Даже у тех, кто не был в течение жизни предрасположен к некритическому принятию своей современности, к старости нарастает потребность в соглашательстве с мейнстримом. Приближение смерти придает автообъектности преимущество в сравнении с субъектным «я» и, соответственно, обязывает индивида к покорному следованию социальным нормативам. Старческий конформизм имеет свою специфику. Пожилой оппортунист желает того, чтобы история, которую он более не в состоянии планировать из будущего, остановилась. Он бытиен операционально – по своему возрастному статусу. Между тем для подростка, становящегося конформистом, история вовсе иррелевантна, он бытиен не операционально, а помимо сознания своей ситуации, по некой внутренней необходимости.

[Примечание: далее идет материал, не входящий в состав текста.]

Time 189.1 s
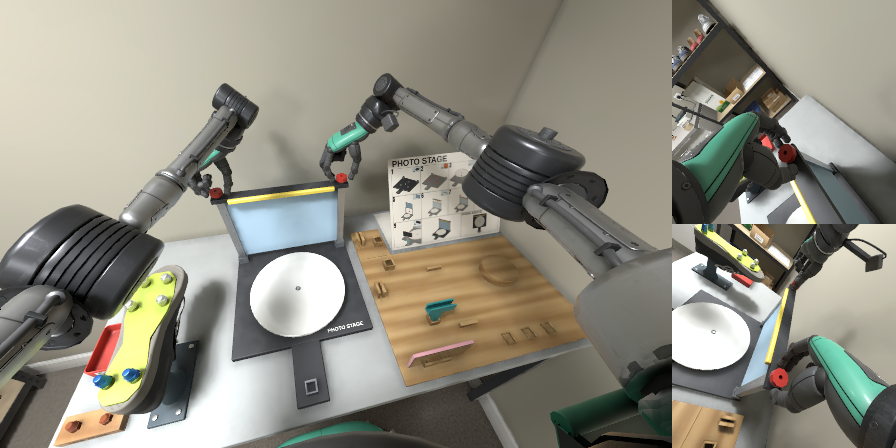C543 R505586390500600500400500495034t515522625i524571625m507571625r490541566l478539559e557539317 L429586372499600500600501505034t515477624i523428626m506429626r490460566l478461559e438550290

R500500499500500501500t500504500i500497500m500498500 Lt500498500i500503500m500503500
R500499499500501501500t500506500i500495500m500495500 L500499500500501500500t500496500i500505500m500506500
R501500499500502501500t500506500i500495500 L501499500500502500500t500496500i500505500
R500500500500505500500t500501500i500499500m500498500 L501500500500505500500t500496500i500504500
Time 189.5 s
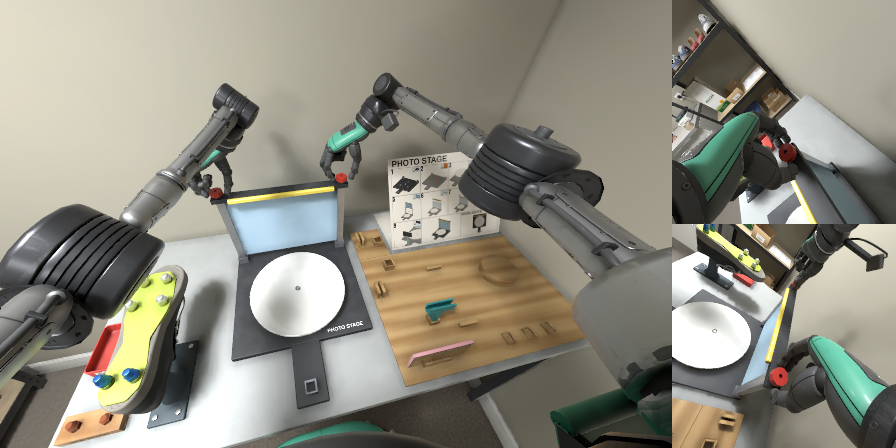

Говоря об индивидном у животных и людей, мы подразумеваем совсем разные явления экземплярности. Биологическая индивидность определяется иммунной системой организма, гарантирующей его связность, согласованность его частей вопреки воздействиям извне[67]. Индивидность человека не только защитного свойства, она также исключительна. Самосознание возводит «я» в величину, антитетичную всему, что ни есть, делает «я» тем началом, из которого производится «постановка» «не-я» – в смысле Фихте[68]. Опыт социальной (в истоке семейной) жизни релятивирует суверенность авторефлексии, заставляя нас глядеть на себя чужими глазами, – в противоход к этому урезыванию самонравия личность доказывает свою особость в актах творчества. Историю питают персональные вложения в цивилизационно-культурное достояние общества, заставляющие приспосабливаться к ним их получателей. Конформное «я» ничему не противостоит. Оно пригодно к чему бы то ни было. Индивидное «я» релятивно, конформное – абсолютно, как само бытие. Конформист узурпирует бытие, тщетно вбирая его в себя. Бытийности жаждут ординарные люди застывающего быта.
4
Конформизм как он есть. Разумеется, ни одному из бытующих, как бы он ни старался адаптироваться к среде, не доводится добиться тождества между собой и сущим, что есть прерогатива Бога. Все сказанное выше о конформисте подразумевало некий идеальный его образ, в реальности не встречающийся. Но этот обман тех, кто ждет от претендующих на доказательность рассуждений, что в них осуществится adaequatio rei et intellectus, – полезное и неизбежное отвлечение от эмпирии, без которого в ней нельзя было бы разобраться и даже, более того, понять ее как именно противодействующую идеализации. Либо мы охватываем ее единым взглядом, проверяя наше видение на отдельных случаях, не поднимающихся до полноты эталона, но и не противоречащих ему, либо подвергаемся опасности выдать частное за общее, обмануть самих себя, не заметив фальши.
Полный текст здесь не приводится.